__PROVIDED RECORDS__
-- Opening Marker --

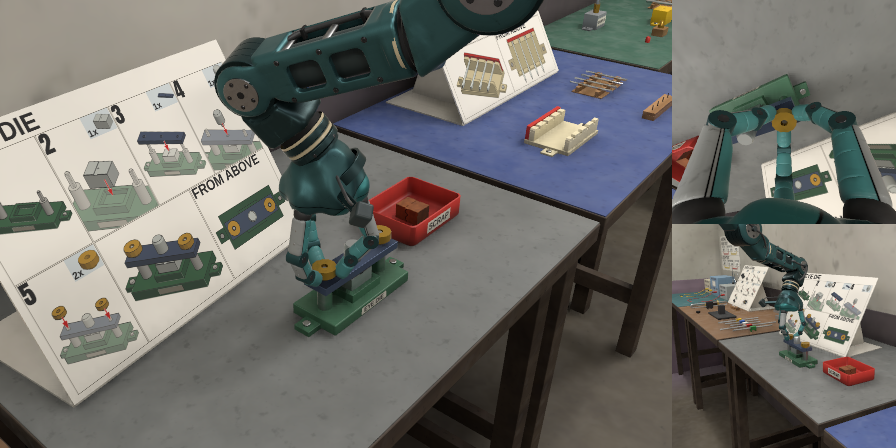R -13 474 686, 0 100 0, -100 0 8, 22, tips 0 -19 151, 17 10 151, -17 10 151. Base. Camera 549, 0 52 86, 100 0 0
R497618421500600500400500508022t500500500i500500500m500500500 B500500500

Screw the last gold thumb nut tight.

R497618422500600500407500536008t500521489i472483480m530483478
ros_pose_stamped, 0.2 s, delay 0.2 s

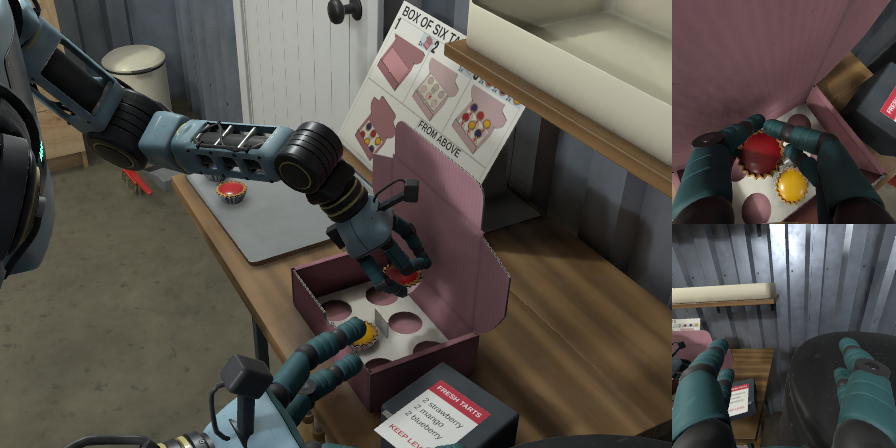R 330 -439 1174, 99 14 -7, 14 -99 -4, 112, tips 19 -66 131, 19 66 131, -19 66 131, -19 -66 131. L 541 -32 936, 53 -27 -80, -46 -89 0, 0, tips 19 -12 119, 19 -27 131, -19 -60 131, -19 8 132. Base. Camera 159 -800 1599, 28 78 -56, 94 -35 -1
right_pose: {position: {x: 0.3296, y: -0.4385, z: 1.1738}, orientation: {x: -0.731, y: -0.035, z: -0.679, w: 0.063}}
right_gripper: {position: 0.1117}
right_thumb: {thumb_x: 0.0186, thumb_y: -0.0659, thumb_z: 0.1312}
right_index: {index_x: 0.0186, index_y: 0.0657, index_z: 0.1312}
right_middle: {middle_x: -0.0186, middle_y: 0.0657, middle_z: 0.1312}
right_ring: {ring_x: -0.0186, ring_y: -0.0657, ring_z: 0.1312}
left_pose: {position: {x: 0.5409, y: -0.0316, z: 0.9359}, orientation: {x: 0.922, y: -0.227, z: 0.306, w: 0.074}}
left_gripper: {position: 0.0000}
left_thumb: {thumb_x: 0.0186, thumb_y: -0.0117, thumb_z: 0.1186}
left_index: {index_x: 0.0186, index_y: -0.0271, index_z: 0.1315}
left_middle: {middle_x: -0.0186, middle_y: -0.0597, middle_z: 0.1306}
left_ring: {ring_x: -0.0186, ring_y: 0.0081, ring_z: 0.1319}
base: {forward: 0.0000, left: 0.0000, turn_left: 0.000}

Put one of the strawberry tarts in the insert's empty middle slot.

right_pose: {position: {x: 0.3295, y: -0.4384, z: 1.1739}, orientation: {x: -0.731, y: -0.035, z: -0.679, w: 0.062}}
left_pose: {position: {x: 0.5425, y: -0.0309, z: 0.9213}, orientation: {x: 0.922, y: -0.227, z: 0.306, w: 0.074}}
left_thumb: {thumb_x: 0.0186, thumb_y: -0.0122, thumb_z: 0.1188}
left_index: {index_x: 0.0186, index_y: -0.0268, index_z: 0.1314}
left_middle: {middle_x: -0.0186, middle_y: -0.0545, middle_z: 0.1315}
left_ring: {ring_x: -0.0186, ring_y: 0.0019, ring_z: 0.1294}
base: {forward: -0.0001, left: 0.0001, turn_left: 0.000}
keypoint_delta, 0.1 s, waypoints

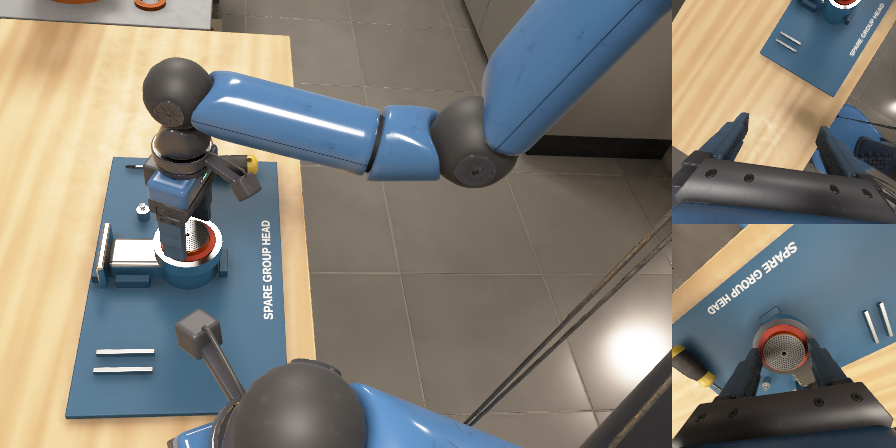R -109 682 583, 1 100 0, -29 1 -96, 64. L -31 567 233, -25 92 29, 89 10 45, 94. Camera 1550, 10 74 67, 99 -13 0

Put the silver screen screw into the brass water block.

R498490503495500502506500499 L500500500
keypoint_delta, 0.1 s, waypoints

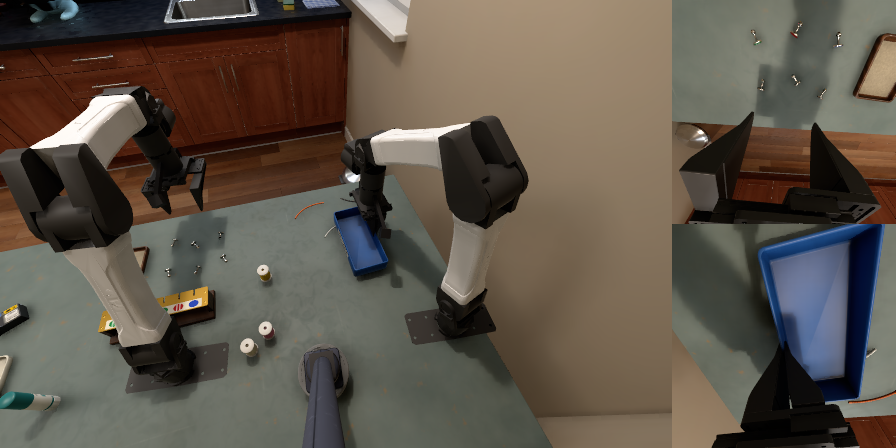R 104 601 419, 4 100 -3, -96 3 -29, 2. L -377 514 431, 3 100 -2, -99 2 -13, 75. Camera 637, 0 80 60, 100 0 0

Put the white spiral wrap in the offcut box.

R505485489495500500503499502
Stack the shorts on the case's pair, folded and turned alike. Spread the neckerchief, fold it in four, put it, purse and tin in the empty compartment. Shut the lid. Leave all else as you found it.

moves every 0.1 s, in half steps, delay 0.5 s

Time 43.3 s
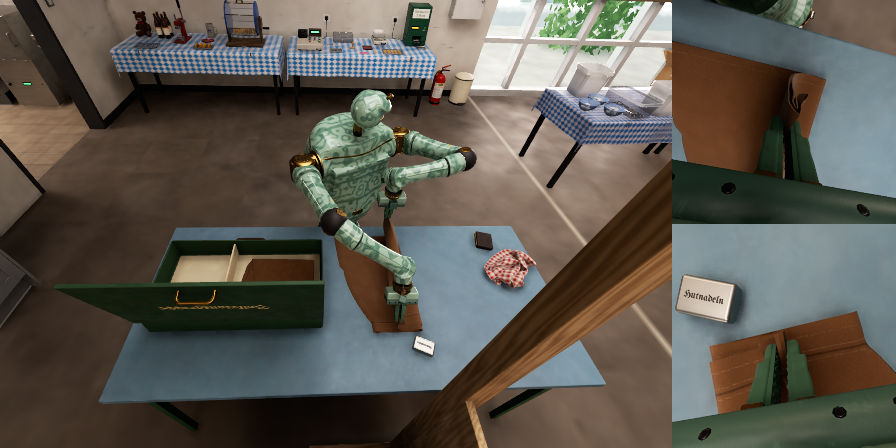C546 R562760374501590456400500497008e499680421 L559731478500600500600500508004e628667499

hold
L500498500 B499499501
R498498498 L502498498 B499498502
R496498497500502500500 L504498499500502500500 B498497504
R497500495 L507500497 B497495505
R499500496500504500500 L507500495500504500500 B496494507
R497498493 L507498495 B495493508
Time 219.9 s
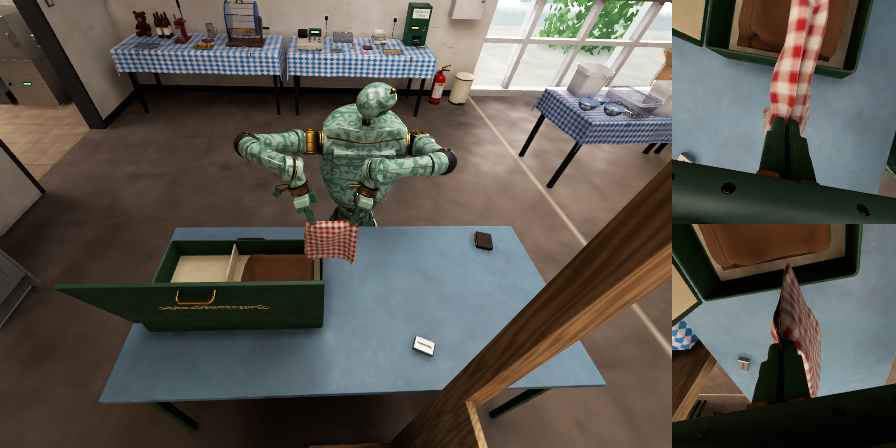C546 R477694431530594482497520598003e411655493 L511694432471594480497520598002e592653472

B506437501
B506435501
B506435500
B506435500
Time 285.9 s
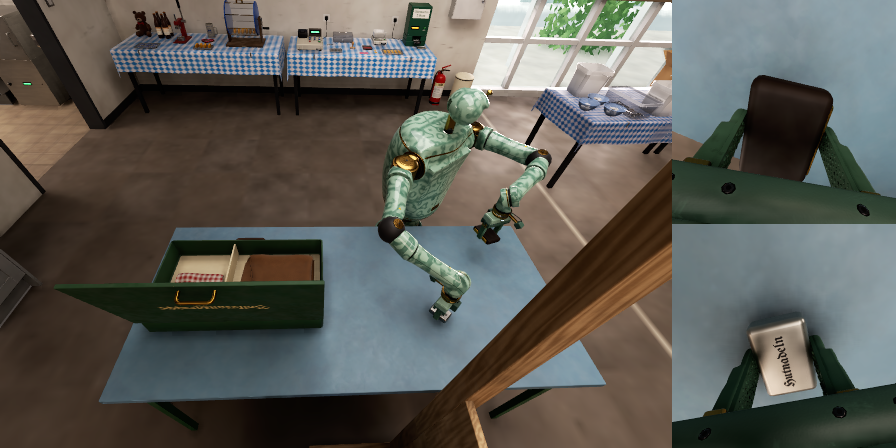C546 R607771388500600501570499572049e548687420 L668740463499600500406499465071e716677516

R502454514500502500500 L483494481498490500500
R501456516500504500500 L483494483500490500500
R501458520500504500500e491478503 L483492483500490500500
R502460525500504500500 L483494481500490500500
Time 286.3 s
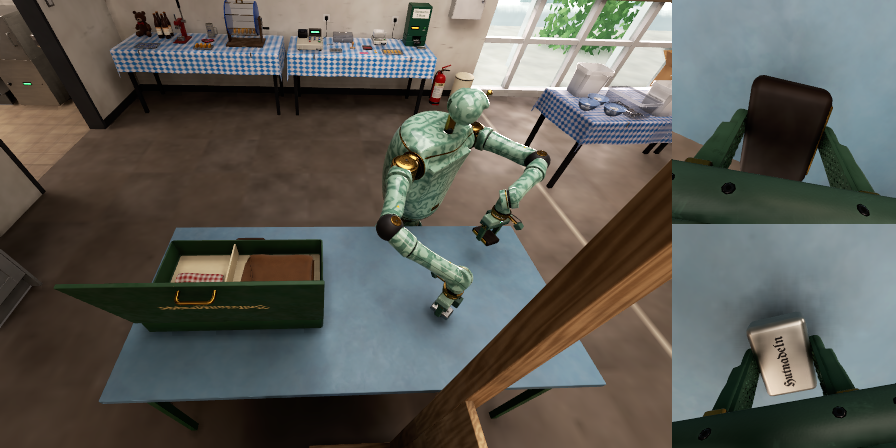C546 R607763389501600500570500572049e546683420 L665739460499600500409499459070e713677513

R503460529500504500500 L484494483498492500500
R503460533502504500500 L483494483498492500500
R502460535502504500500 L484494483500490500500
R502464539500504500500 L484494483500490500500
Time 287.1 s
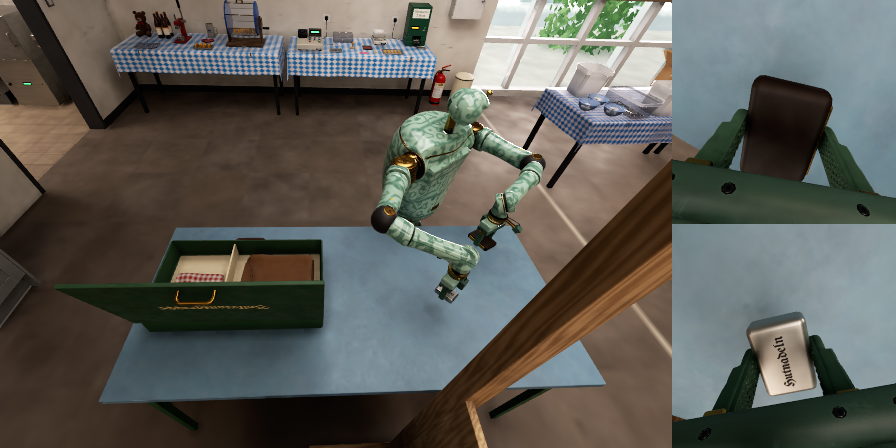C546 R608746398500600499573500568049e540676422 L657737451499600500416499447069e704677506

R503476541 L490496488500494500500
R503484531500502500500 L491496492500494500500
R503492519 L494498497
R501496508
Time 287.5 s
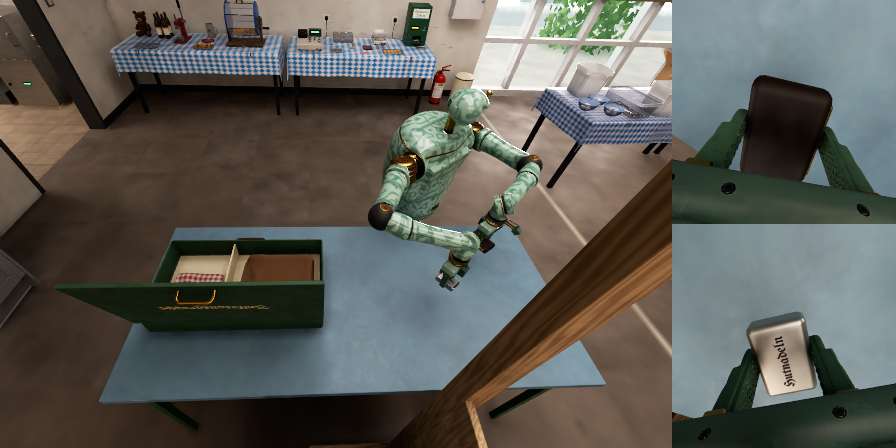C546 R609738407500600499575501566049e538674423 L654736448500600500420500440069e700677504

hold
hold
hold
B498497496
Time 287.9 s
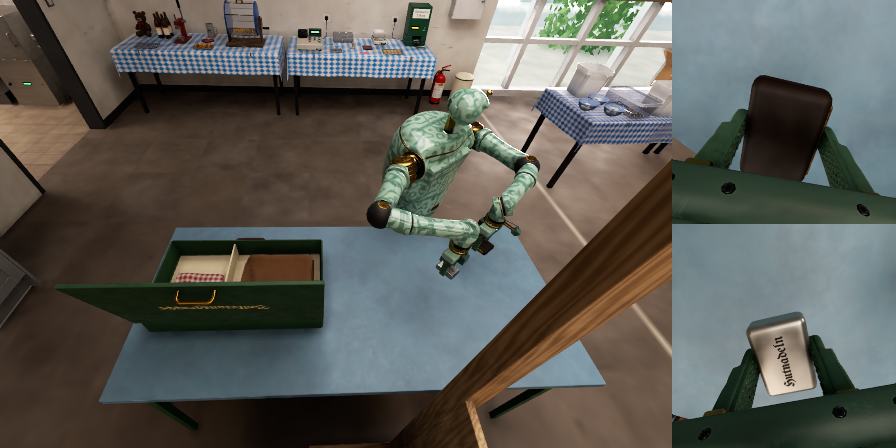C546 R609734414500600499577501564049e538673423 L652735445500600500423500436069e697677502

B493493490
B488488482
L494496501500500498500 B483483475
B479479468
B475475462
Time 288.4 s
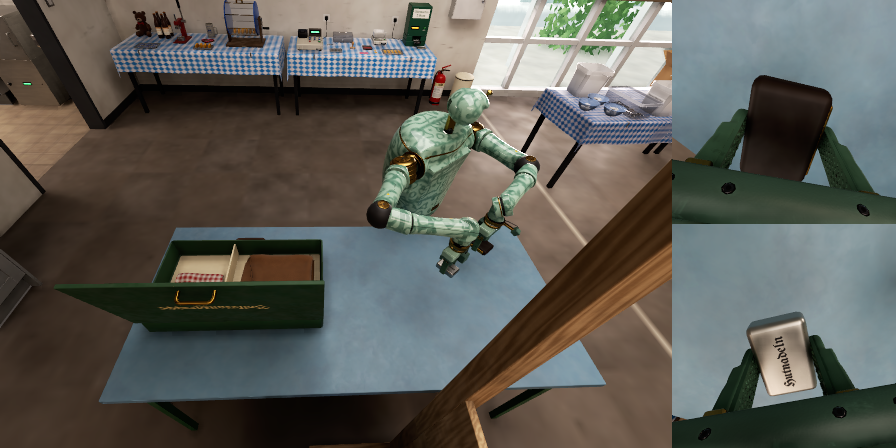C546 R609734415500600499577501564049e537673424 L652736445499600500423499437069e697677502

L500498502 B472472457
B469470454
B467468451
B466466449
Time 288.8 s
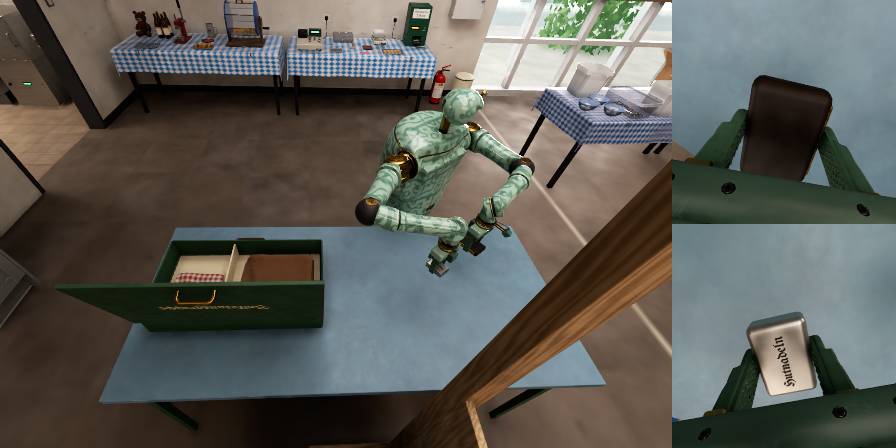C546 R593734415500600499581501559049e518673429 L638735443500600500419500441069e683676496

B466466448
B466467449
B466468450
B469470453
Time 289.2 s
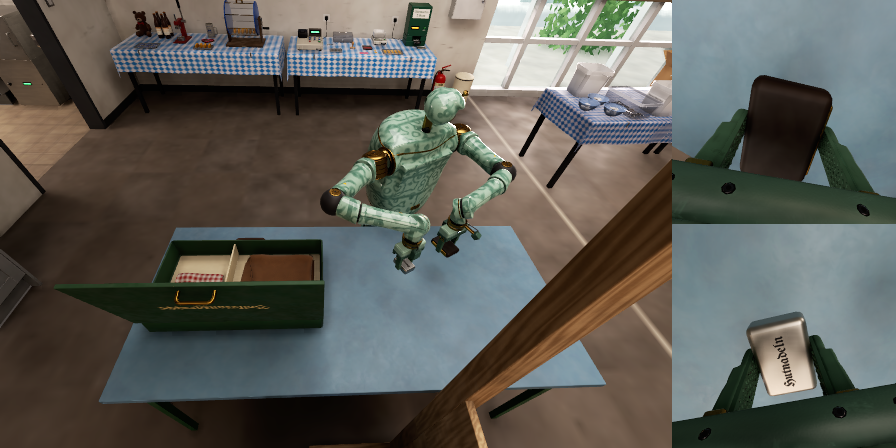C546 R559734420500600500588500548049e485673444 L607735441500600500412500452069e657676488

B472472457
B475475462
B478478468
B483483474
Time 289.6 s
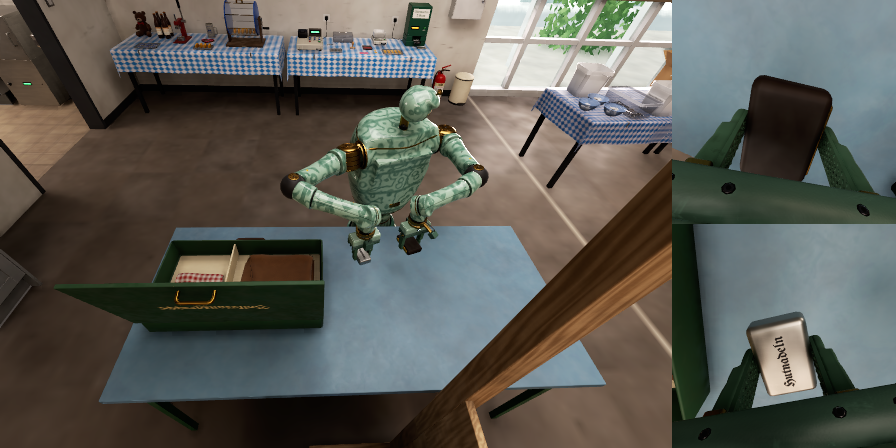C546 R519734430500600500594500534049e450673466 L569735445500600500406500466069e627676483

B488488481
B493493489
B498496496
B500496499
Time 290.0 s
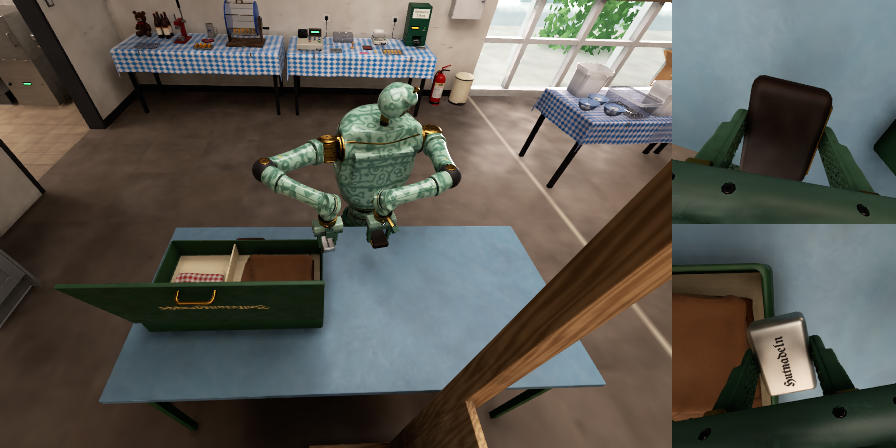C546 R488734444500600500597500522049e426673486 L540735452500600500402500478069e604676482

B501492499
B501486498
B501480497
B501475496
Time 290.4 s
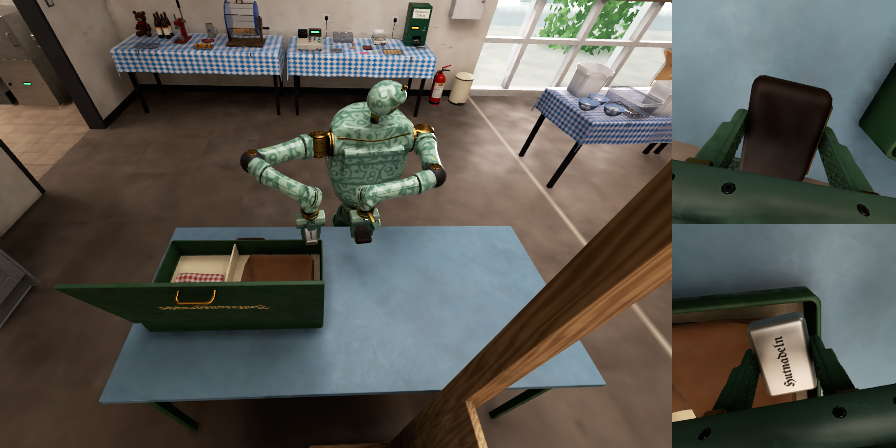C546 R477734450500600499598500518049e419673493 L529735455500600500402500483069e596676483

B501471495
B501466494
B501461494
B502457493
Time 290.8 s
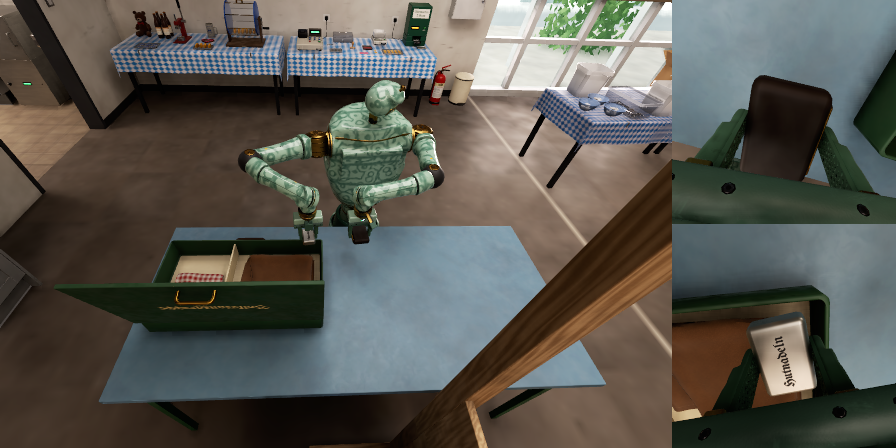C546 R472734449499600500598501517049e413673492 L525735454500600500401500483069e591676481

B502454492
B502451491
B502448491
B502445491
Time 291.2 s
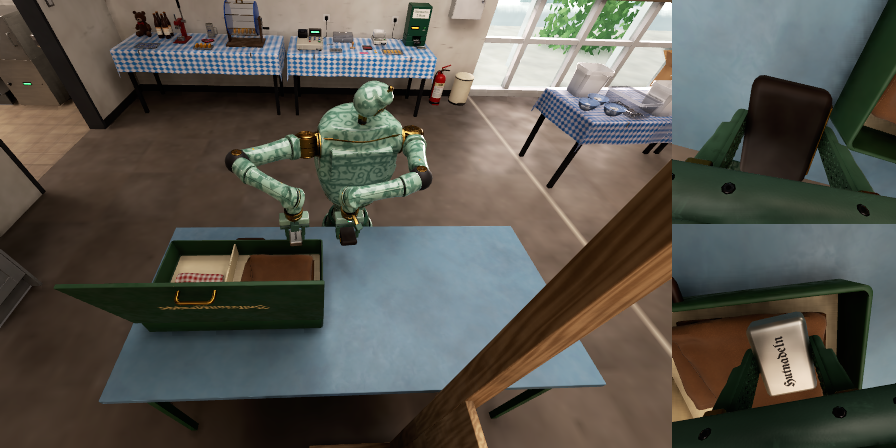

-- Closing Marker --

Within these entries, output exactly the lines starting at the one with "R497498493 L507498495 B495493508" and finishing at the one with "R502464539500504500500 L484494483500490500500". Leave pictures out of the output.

R497498493 L507498495 B495493508
Time 219.9 s
C546 R477694431530594482497520598003e411655493 L511694432471594480497520598002e592653472

B506437501
B506435501
B506435500
B506435500
Time 285.9 s
C546 R607771388500600501570499572049e548687420 L668740463499600500406499465071e716677516

R502454514500502500500 L483494481498490500500
R501456516500504500500 L483494483500490500500
R501458520500504500500e491478503 L483492483500490500500
R502460525500504500500 L483494481500490500500
Time 286.3 s
C546 R607763389501600500570500572049e546683420 L665739460499600500409499459070e713677513

R503460529500504500500 L484494483498492500500
R503460533502504500500 L483494483498492500500
R502460535502504500500 L484494483500490500500
R502464539500504500500 L484494483500490500500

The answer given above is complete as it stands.